1. G.I. Joe, Ho Chi Minh, and the American Art of Fighting about Fighting
2. A Nation at Peace Everywhere in the World
3. Let 'Er Fly
4. Isle of Spice
5. Stupid Regulations
6. Mylanta, 'Tis of Thee
7. Doing More with Less (Hassle)
8. "One Hell of a Killing Machine"
9. An $8 Trillion Fungus Among Us
Epilogue: You Build It, You Own It

==Critical reception==
Drifts back cover includes blurbs from Naomi Klein, Matt Taibbi, Tom Brokaw, and Fox News CEO Roger Ailes. Ailes wrote a positive review, saying "People who like Rachel will love the book. People who don’t will get angry, but aggressive debate is good for America. Drift is a book worth reading."

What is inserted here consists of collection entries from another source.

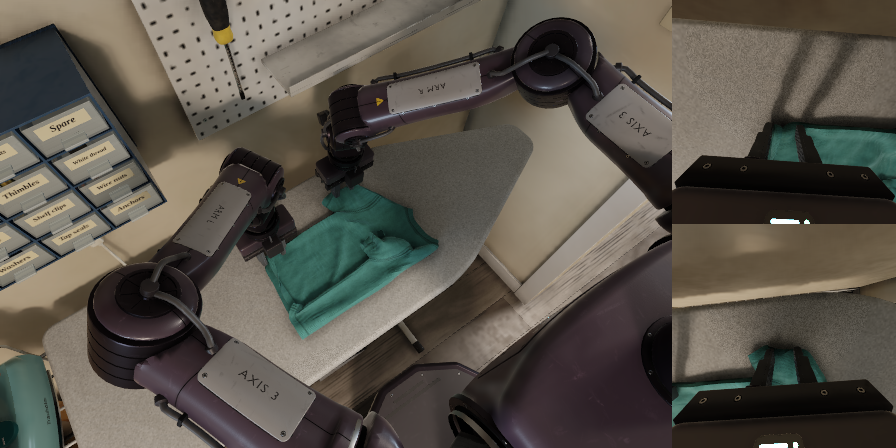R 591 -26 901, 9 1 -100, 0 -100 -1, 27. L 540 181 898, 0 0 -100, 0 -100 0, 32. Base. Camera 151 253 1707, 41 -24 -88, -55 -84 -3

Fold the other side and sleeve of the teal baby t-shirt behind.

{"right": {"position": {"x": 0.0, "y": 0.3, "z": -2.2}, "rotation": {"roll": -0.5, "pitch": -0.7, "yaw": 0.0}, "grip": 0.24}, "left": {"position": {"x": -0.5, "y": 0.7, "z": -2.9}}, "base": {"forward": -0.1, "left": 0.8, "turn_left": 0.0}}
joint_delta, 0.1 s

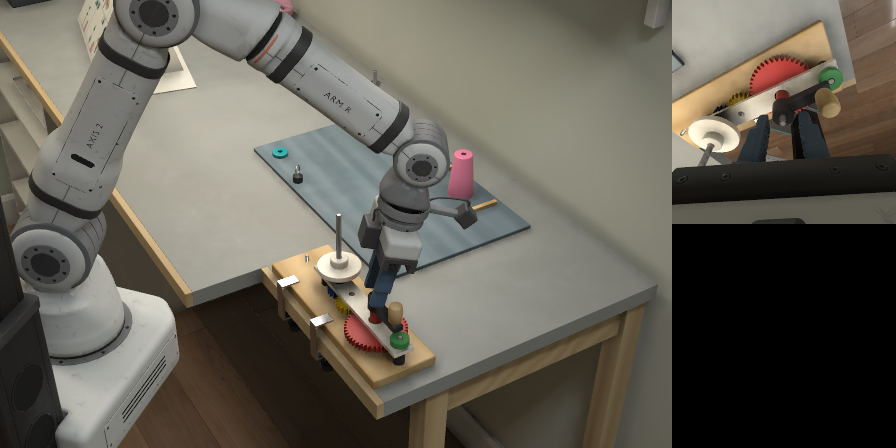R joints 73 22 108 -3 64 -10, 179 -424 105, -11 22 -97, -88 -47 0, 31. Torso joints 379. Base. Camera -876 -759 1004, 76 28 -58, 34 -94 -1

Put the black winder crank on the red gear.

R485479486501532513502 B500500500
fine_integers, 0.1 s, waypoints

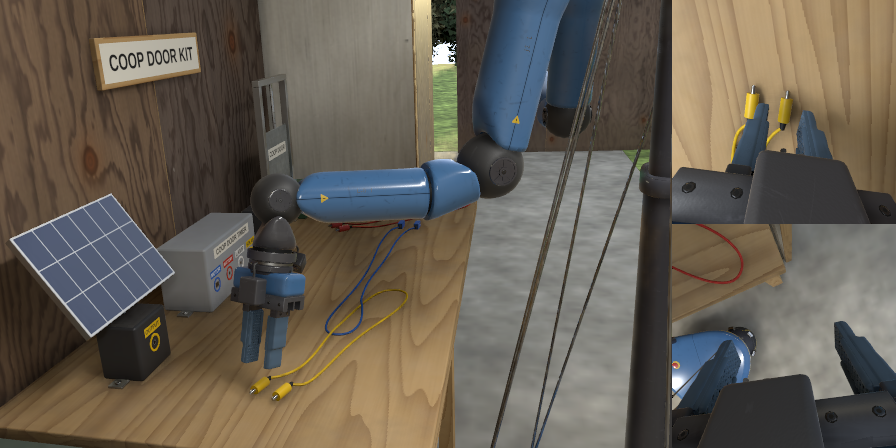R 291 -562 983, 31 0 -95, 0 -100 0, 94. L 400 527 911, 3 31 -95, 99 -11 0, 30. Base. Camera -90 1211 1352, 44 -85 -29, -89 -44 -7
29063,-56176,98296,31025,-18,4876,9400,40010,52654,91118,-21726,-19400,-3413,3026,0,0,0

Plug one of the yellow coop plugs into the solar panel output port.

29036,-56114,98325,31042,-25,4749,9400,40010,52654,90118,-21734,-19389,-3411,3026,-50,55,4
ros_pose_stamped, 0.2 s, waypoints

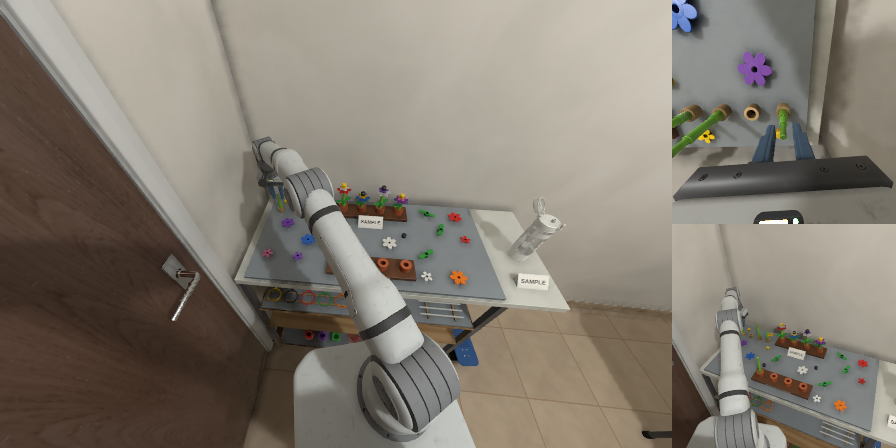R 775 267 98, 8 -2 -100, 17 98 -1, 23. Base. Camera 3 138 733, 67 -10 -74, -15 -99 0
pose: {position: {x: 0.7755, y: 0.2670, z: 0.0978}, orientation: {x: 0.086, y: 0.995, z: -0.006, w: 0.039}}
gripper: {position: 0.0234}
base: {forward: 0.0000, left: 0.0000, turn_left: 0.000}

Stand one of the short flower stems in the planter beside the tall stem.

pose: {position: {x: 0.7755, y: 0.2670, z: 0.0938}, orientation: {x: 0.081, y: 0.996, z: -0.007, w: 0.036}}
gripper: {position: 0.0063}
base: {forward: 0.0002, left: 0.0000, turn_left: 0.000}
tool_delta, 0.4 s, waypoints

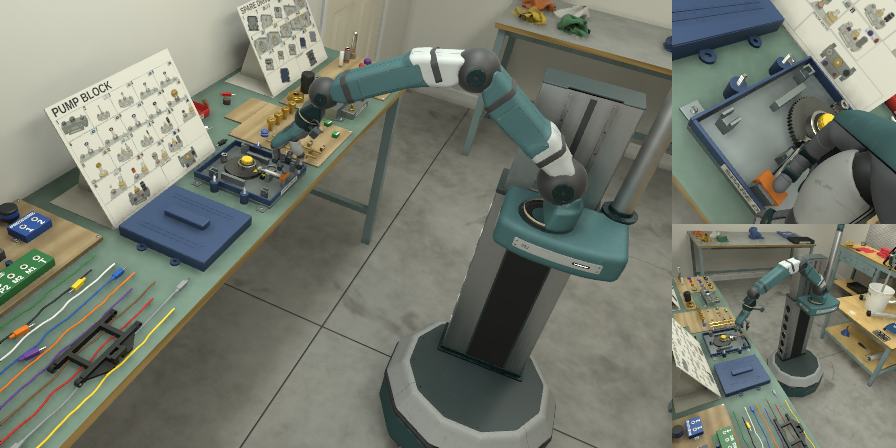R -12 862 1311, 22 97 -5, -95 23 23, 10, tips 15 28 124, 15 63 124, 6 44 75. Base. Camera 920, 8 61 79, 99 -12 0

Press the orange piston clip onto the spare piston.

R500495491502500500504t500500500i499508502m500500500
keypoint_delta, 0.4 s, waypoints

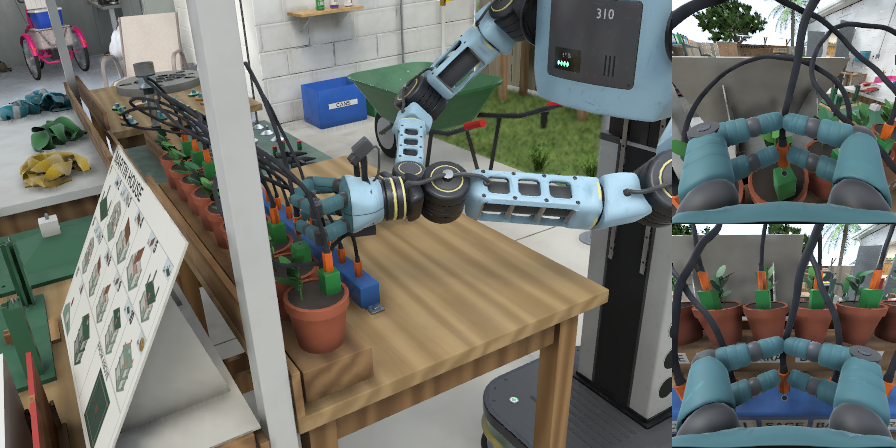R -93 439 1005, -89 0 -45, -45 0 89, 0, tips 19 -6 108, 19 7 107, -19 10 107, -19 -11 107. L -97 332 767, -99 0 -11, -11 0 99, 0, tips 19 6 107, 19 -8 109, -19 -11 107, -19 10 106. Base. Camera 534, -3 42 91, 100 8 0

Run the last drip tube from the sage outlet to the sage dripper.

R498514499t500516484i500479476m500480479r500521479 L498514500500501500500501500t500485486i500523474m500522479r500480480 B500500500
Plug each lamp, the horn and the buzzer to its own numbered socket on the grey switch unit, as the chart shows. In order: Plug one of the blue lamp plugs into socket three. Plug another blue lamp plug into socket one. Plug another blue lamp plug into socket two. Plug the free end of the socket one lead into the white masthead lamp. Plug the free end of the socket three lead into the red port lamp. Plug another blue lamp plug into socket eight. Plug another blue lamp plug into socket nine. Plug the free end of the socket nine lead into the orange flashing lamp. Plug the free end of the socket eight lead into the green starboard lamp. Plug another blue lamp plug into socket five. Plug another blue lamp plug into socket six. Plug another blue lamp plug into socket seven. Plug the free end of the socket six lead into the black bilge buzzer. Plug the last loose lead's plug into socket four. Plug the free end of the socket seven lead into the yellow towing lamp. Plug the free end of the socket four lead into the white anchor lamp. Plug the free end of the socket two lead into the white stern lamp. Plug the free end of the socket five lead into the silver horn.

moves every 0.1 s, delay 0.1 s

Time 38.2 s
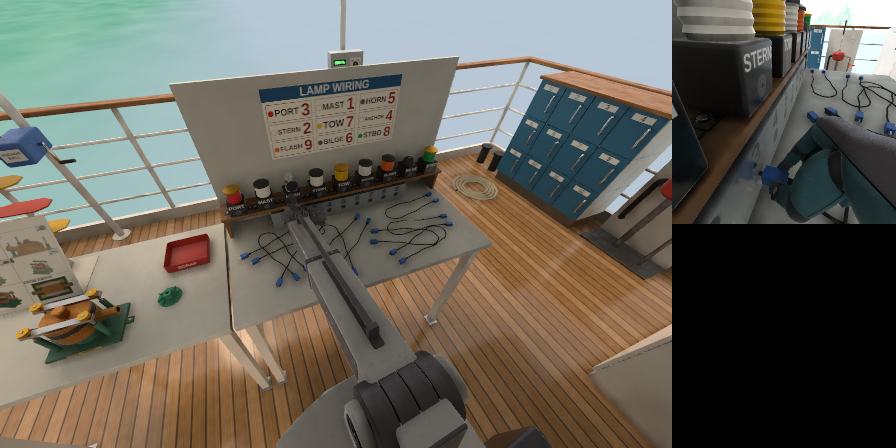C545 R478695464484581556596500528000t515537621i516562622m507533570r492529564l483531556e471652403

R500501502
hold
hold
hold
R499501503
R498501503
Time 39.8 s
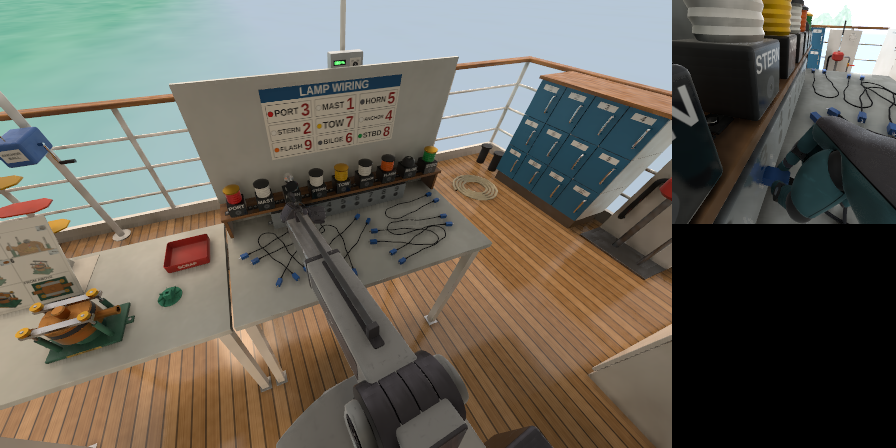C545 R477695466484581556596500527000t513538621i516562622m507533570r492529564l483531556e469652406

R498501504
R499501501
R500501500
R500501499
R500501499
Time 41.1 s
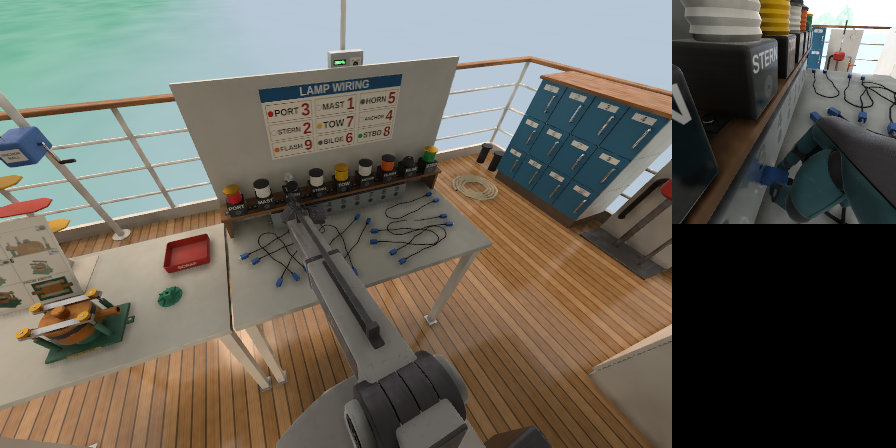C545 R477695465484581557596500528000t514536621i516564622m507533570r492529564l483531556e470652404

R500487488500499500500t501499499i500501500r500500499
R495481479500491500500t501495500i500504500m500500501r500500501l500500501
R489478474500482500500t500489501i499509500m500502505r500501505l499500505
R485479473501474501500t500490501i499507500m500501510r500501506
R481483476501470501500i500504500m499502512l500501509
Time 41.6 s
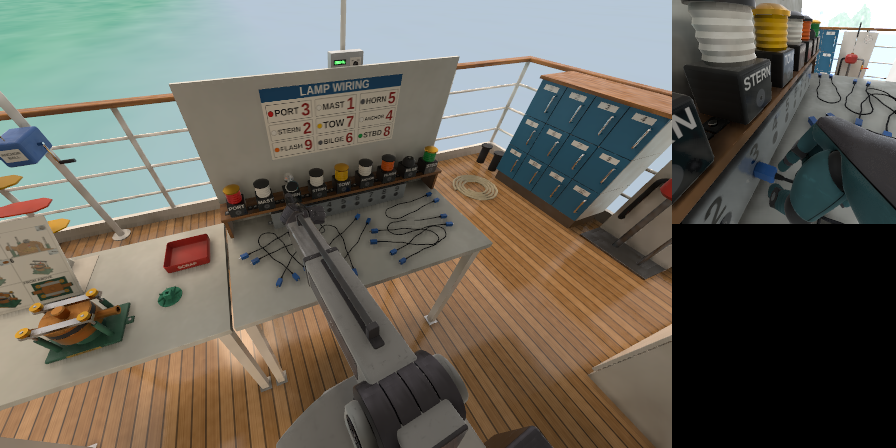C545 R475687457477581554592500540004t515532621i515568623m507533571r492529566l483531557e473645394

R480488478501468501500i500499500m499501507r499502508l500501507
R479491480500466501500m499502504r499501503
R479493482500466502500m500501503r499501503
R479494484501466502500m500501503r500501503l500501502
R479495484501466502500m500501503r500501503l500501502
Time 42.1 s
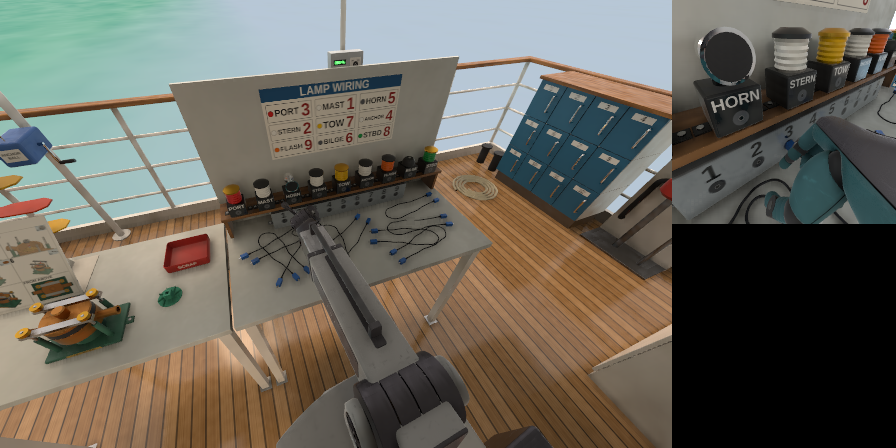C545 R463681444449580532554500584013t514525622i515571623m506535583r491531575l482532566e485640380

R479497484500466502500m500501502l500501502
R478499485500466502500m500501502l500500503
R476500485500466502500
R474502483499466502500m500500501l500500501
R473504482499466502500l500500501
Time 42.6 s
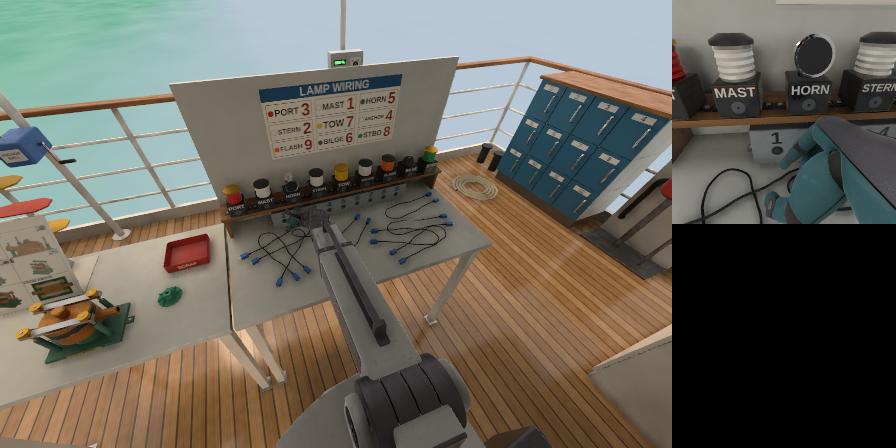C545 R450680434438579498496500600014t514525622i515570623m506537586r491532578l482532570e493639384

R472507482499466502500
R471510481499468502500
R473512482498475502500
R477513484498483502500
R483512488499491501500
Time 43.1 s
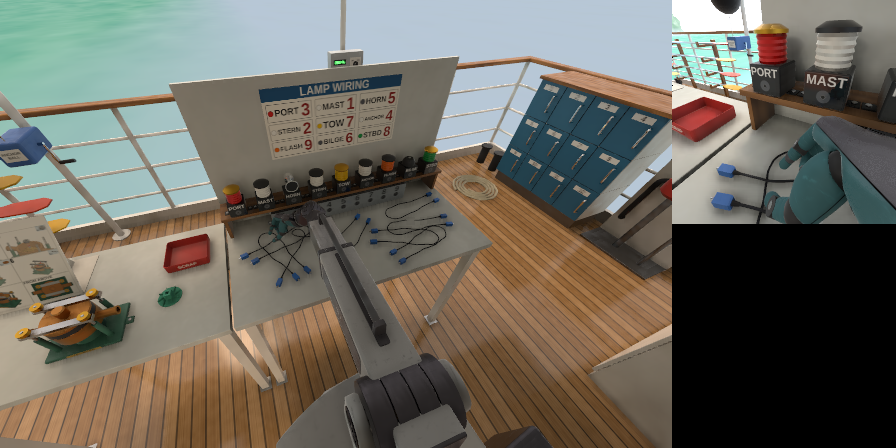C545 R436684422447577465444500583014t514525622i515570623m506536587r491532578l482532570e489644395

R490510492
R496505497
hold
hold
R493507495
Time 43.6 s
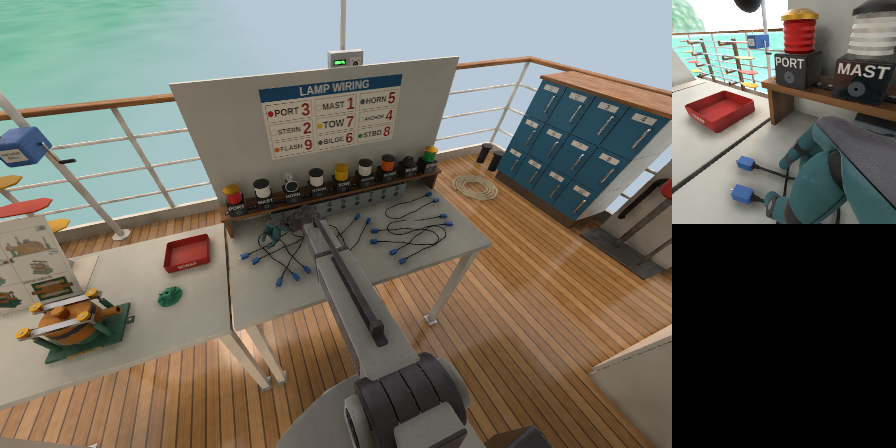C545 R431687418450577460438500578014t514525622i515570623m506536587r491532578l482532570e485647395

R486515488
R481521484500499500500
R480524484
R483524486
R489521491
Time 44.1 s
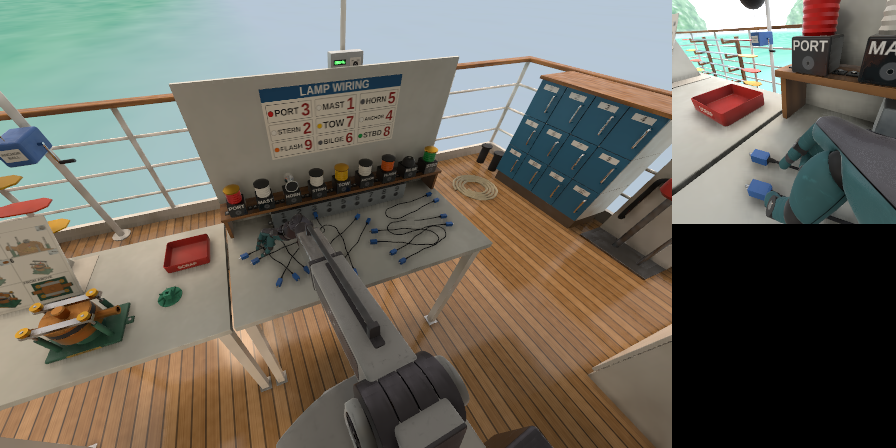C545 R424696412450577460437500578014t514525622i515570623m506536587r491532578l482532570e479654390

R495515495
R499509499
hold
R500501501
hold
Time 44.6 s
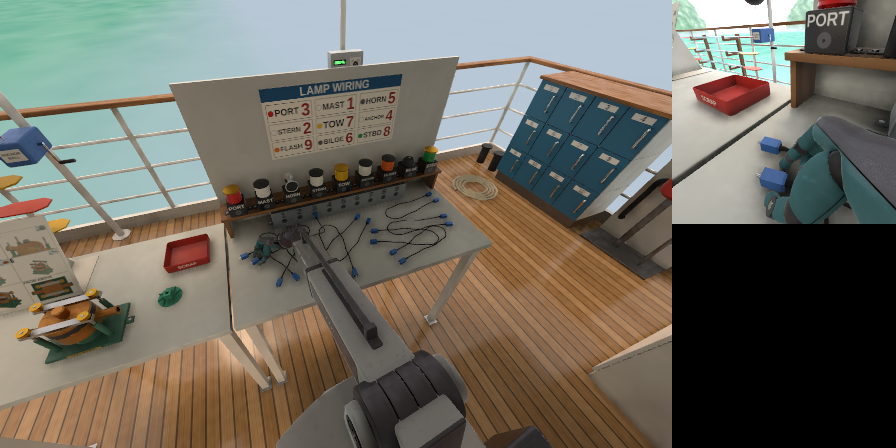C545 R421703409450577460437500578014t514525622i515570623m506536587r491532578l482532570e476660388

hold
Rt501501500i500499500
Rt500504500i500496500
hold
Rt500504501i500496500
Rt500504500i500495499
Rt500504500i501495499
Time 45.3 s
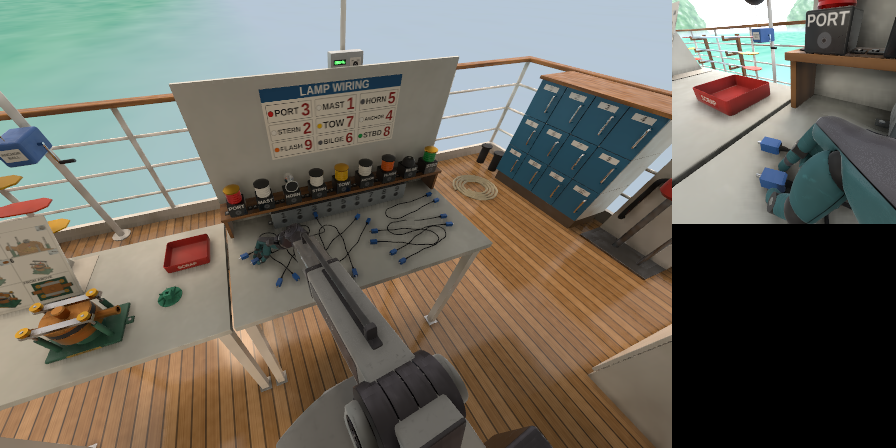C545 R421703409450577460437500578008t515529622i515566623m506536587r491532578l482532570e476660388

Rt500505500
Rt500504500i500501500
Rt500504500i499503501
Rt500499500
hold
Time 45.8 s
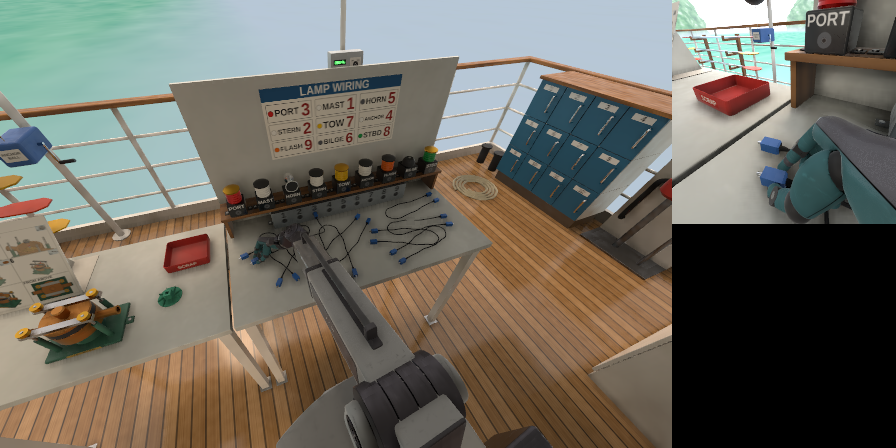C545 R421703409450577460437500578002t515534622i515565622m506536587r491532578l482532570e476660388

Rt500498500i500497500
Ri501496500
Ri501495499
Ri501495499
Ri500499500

Slates Emily Bazelon writes that Maddow "takes her readers on a biting, bracing tour of the rise of American military bloat. Maddow wants us to confront the size and heft of the national security complex we’ve built, and also to understand how its gargantuan growth is tied to the wolfish executive branch’s usurpation of the sheeplike legislature’s war-making powers."

Drift was praised by Scott Shane in a review published in The New York Times' Sunday Book Review. He called it "a thought-provoking and timely book" but added that "her narrative is so beguiling that a reader may overlook its weaknesses", suggesting that the congressional approval for the wars in Afghanistan and Iraq undermined Maddow's argument that the executive branch had become overweening.

Gordon M. Goldstein, reviewing Drift along with War Time: An Idea, Its History, Its Consequences by Mary L. Dudziak in The Washington Post, complimented Maddow's "robust and eclectic research" but criticises her analysis of the 1991 invasion of Iraq, calling her narrative "too narrow", and NATO intervention in the Balkans in 1995, saying "her account is far too truncated". However, he notes that "Maddow’s distinctive voice in Drift is highly intelligent, often incredulous and intermittently and humorously profane," adding that she is "gifted at and deeply practiced in the art of public policy debate". He summarizes that although reasonable criticisms can be made of Maddow's argument "these...do little to dilute the overall force of her thesis, which is passionately and effectively articulated."

Drift debuted at the top of The New York Times Best Sellers list for hardcover nonfiction, where it remained at number one for five weeks and remained in the top 10 for an additional two weeks.